Tellus from GALACTIC PATROL. Oh my, no. Merely stepping on any planet involved in the Civilization-Boskone war is a risk. Those bad boys throw planets and negaspheres and extra-dimensional suns around like marbles. Since all their space-opera weapons are inconceivably powerful, and unthinkably long-range, your chance of surviving is low, even supposing your solar system is not one of those swept into a hyperspatial tube.

Any planet in the same sidereal universe or nearby fourth-dimensional spaces from SKYLARK OF SPACE. I am not going into no universe with Blackie DuQuense, nossir, no thank you, no way. He would teleport my sun through the fourth dimension with sixth-order rays in order to wipe out a galaxy full of chlorine breathers, and then where would I be?

Earth from Larry Niven’s KNOWN SPACE. Crowded. Weapons illegal, as is knowing martial arts. They license having babies.

STAR WARS. War, and more war. Also, planets get blown up a la GALACTIC PATROL. If you are not a Jedi, fugeddaboutit.

Terminus or Trantor of FOUNDATION. If you like living under Imperial bureaucracy, living in a galactic Dark Ages, or living under the rule of psionic cliocrats (what DO you call rule by means of Psycho-history, anyway?), at least it might be peaceful. If you want your freedom, though, maybe not so nice.

Any world invented by Jack Vance. If you are not eaten by a Dirdir, you will probably end up getting cluthe-poisoned by Howard Alan Treesong the Demon Prince who explains in elegant language that you have caused his nerves an exquisite thrill of displeasure, and therefore the Rule of Equipoise requires your excruciation. And you will never get the girl. No one in a Jack Vance book ever gets the girl. On the other hand, if you want to lean on the taffrail of your ketch and regard the magnificent melancholy sunset of Sirius from the Draschade Ocean, with the rose, cerise and gamboge light playing across the waters, while sipping a Rum Toddy, any world of his would be just the place to do it.

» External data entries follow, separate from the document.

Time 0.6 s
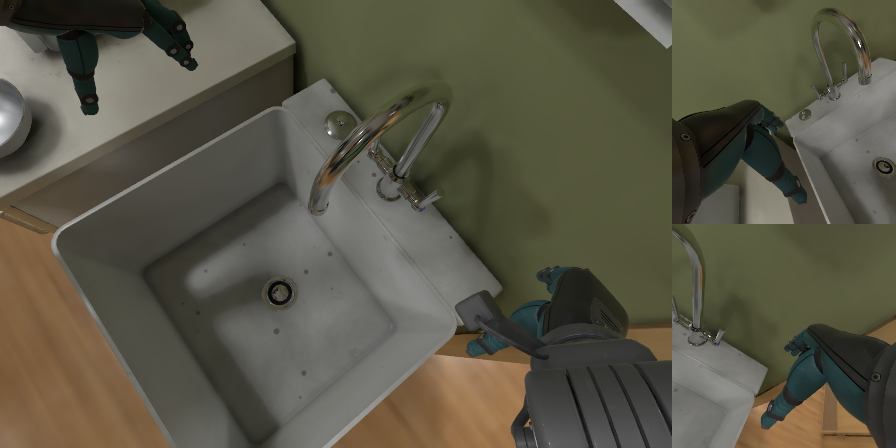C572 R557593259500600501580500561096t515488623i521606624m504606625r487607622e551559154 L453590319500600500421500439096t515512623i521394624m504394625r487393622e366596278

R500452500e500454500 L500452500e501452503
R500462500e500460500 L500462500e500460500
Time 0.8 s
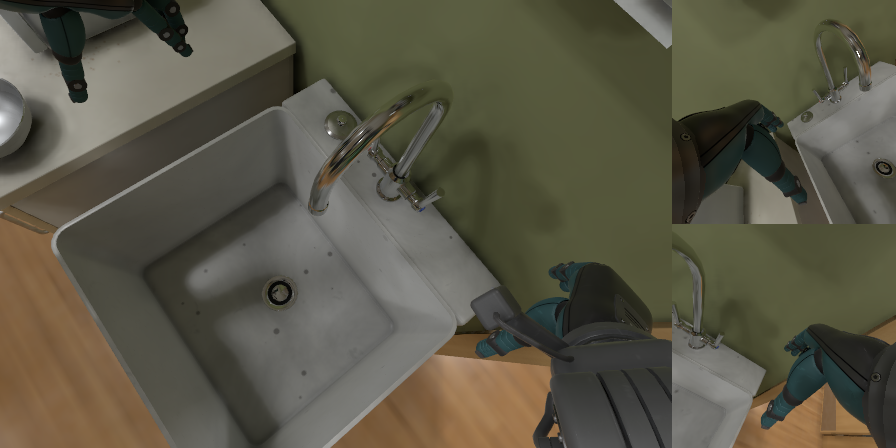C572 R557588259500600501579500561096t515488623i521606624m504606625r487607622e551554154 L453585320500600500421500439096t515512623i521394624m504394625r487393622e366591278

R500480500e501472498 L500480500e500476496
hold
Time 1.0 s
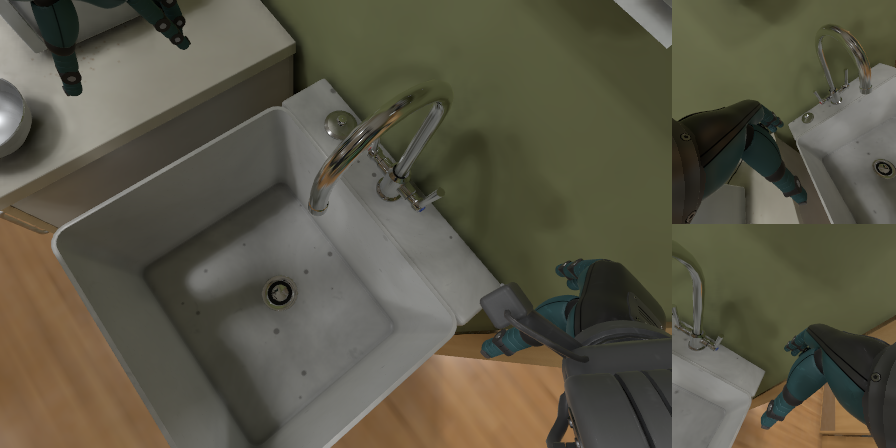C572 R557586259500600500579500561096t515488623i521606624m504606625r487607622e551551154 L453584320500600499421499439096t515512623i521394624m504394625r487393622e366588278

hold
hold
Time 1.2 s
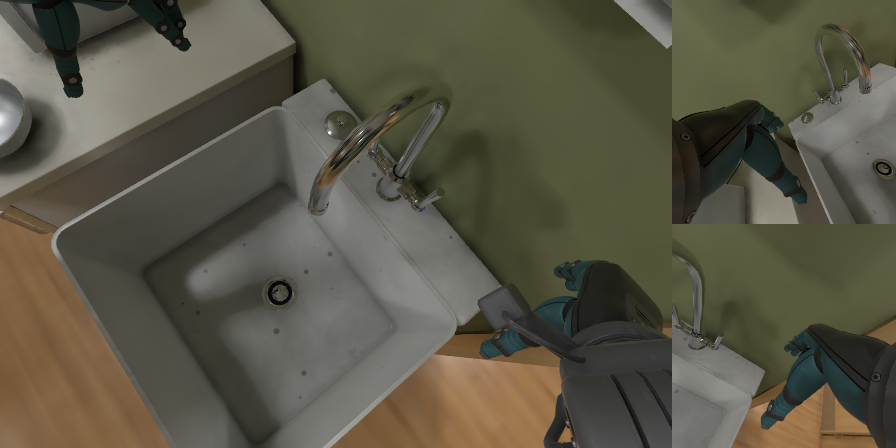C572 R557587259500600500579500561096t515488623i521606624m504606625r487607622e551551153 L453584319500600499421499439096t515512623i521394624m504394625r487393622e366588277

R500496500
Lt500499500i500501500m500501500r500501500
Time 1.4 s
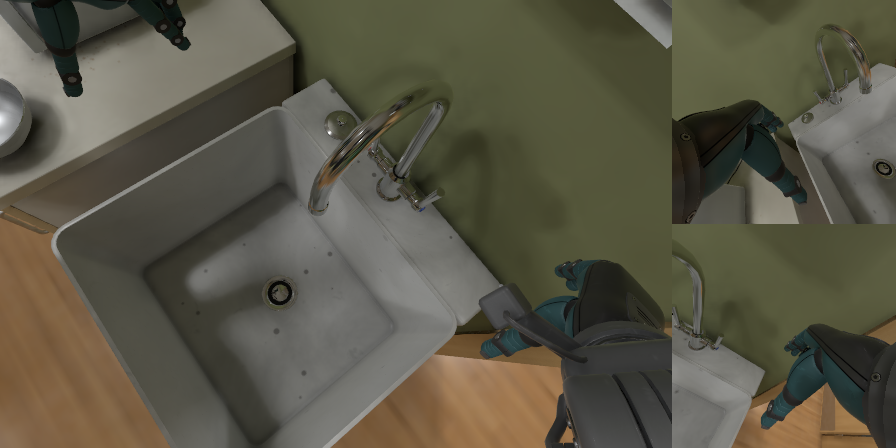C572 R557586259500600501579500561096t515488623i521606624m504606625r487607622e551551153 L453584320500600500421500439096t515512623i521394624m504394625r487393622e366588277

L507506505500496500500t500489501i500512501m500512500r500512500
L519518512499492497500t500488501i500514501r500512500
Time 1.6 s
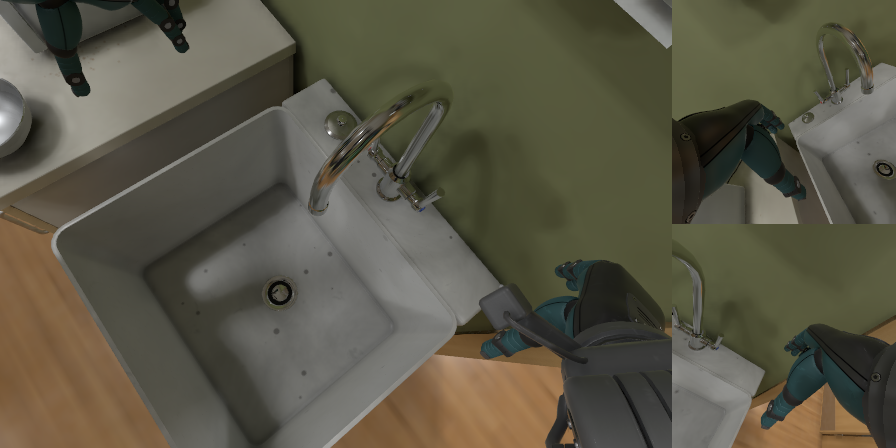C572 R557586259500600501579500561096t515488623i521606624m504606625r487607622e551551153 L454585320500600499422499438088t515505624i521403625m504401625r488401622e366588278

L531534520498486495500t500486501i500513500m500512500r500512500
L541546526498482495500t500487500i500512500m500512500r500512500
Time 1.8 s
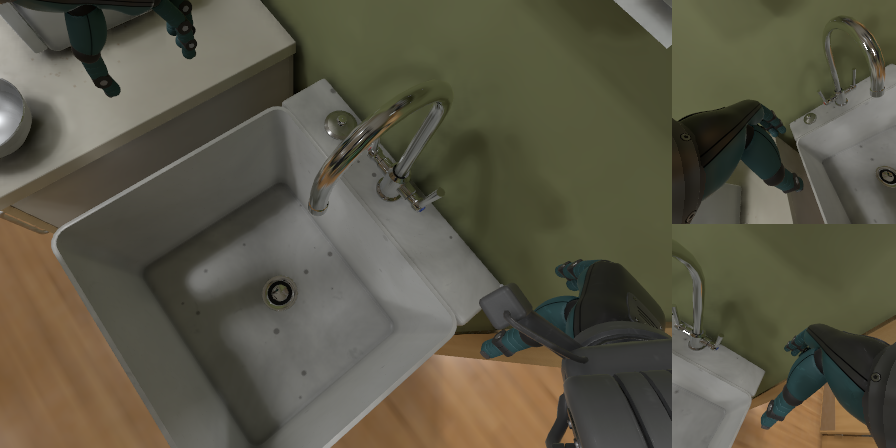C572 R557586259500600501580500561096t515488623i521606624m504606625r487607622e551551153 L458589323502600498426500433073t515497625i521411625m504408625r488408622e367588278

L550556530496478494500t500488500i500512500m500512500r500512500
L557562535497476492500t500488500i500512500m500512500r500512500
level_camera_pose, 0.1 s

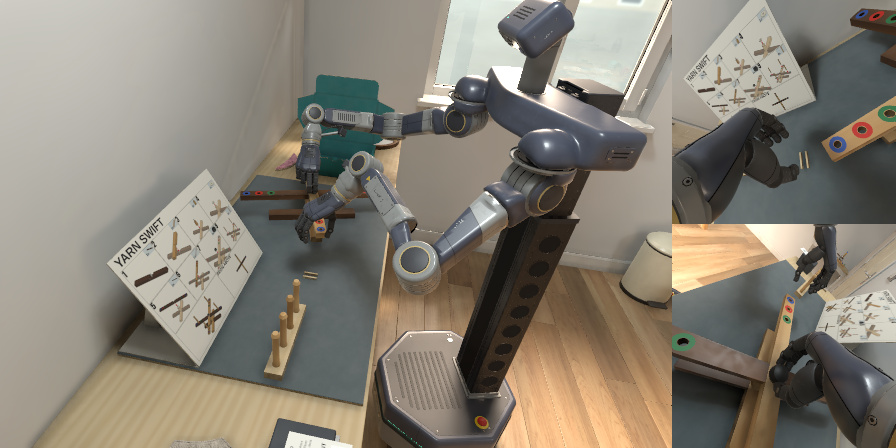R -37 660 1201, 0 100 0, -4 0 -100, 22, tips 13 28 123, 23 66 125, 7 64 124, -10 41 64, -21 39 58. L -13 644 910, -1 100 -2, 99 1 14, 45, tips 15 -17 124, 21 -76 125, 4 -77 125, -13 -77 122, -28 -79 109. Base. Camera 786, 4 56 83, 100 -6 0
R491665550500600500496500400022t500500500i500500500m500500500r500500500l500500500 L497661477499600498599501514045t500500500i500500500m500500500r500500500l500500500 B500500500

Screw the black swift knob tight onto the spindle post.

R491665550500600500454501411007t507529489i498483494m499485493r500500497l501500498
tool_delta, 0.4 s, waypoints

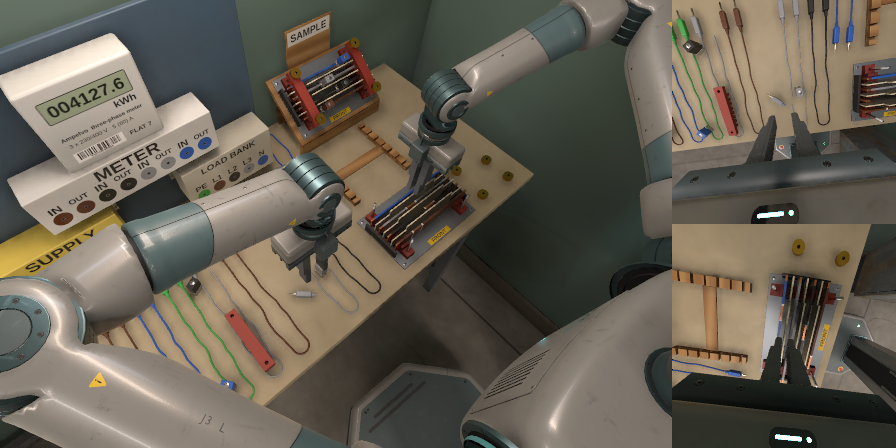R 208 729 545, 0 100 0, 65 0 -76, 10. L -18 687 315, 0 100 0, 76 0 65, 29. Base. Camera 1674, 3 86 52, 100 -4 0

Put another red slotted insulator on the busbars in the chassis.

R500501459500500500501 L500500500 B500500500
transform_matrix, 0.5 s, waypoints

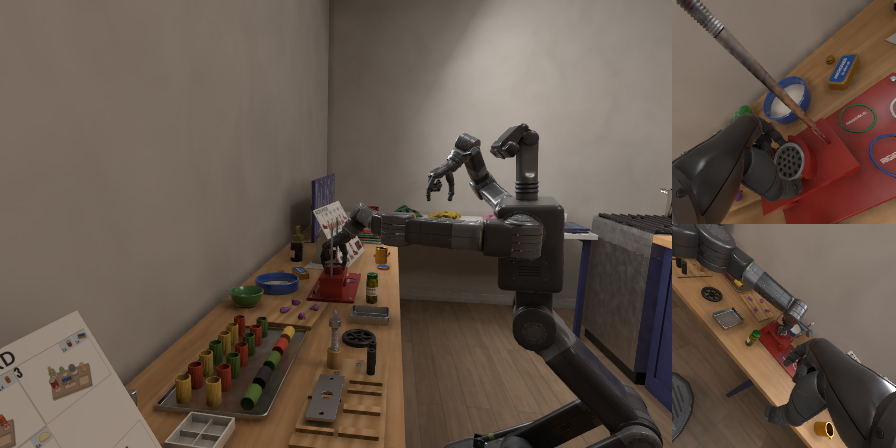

Any world invented by Robert Heinlein. You’ll get a lot of liberated, good-looking women willing to hop in the sack, but most of his planets, come to think of it, are not that nice. RAH was worried about the future, and his worlds are worrisome: STARSHIP TROOPERS, war. STRANGER IN A STRANGE LAND, police-state. TUNNEL IN THE SKY, overpopulation. CITIZEN OF THE GALAXY, slavery. MOON IS A HARSH MISTRESS, war, overpopulation, police-state and penal servitude.

The Mars of Ray Bradbury. No thanks. Killed by Martians who shoot you with a bee-gun because your brain waves make him look like Jesus Christ or something.

Anarres of Ursula K. LeGuin. At last! A utopia! Unfortunately, it is not a nice place to visit. You can neither buy mementoes nor own them, or even rent a hotel room. And it is not a nice place to raise kids, since you are not allowed to raise children; they are all raised by the non-state in communes. There names are assigned by computer.

Compare that to STAR TREK. First, for you guys, there is Lt. Uhura in a miniskirt. Second, for you gals, Kirk with his shirt ripped off. His shirt is ripped from his manly frame as often as that of Doc Savage, I swear. Third, the universe is so kid-friendly that they let you raise your children aboard a warship, and, if your kid is a supergenius, they let him place with the matter-antimatter warp drive. Fourth, food from any replicator. Fifth, no traffic jams, because you can beam anywhere. Sixth, no racism, no pollution, no starvation, no poverty, and except for occasionally being possessed by the energy-ghost of Jack the Ripper, no crime. While there might be a war in your lifetime, chances are fifty-fifty that the Organians will simply put a stop to it.